The CLI

I thought it might be interesting to discuss some design considerations of Stolen Notebook Tools.


Goals

One of the most important things to keep in mind when making tools is tool automation. Getting all assets from one end of the asset pipeline to the other with a single command is not only cool, it’s a massive time savings. Tools need to be easy to run from scripts. With scriptable tools it becomes very easy to tie tools together into a pipeline, or run a tool on an entire directory of files, etc.

While tools need to be accessible to scripting, they also need to be easy to for people to use. If a user is going to use a tool directly it must have a UI. Users are more comfortable using a tool with a UI and user error can be reduced by using well known interfaces such as file browsing. Further, a tool with a well designed UI can make the functionality of the tool much more understandable.

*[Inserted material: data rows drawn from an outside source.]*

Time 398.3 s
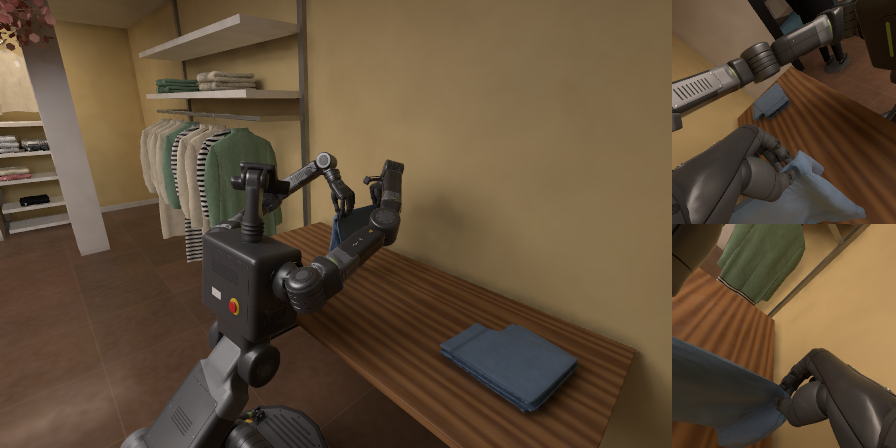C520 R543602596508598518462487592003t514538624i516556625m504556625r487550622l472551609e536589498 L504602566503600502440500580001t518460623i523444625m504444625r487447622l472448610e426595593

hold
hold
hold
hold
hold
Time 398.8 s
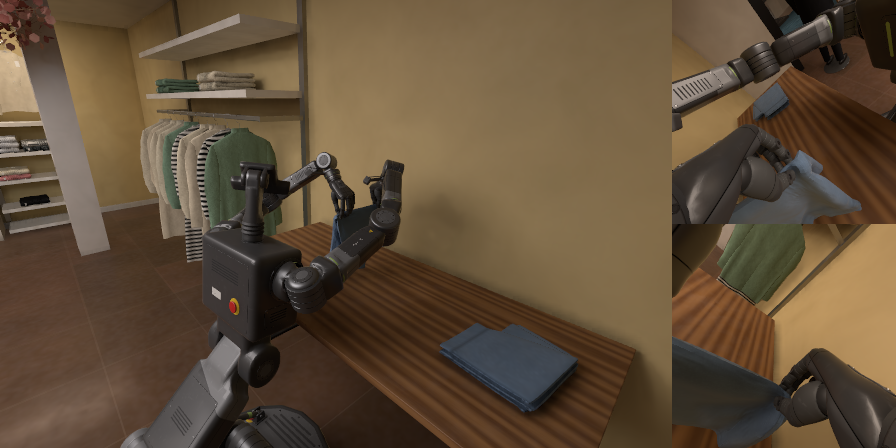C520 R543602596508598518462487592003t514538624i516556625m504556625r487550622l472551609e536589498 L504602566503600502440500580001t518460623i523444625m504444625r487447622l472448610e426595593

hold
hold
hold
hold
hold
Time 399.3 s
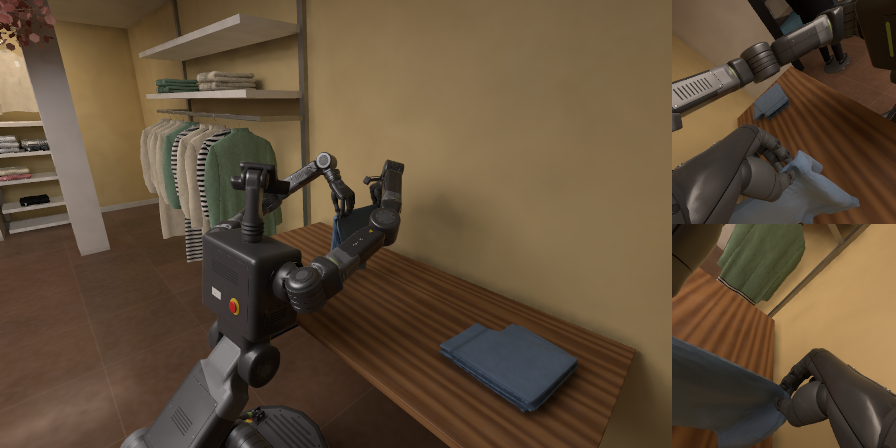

So, how does one create a tool that is accessible for scripting yet has a fantastic UI? By breaking the tool into two parts:

  1. A command line program containing the tool’s functionality
  2. A GUI program that generates calls to the tool executable

This structure achieves of all my goals. A tool can be used in a script by executing the command with arguments. The tool also has a nice interface for users.

An example is in order.


SN Material

SN Material exports materials contained in a collada file to Catharsis materials. It also copies all data files (textures, shaders, etc) used by a material into the proper location in the catharsis directory.

The command line interface for SN Material has the following parameters:

-r The Catharsis root directory
-m The module (subdirectory Catharsis root) to export into
-f The Collada file to export materials from
-n The name of the material to export. If this is not present, all materials are exported.

This tool might be run with:

snmaterial -f example.dae -r “f:/catharsis” -m “test”

This exports all materials in example.dae and copies all material data files to the module ‘test’ in f:/catharsis.

A script can easily assemble an snmaterial command. It would be a simple task to create a script that would export all materials from all collada files in a directory. More complicated functionality is not difficult.

In fact, the UI interface is just a script. This script creates a nice interface for the tool, assembling arguments to the command line tool and executing it.

I use Python for scripting and wxPython for creating GUIs. Although, any scripting language and widget library can be used since the UI is only bound to the tool through text commands. The previous command looks like this in the SN Material GUI.

SN Material

As can be seen, this UI is much easier to understand than the command line tool. The user can just run the UI for the tool and will understand the tool much more quickly without having to lookup and memorize command line parameters and flags.

An unexpected benefit of this design is that I can modify and recompile the underlying tool while the UI is still running. While working on SN Material I just leave the UI open, recompile snmaterial.exe and test the exporter with a click.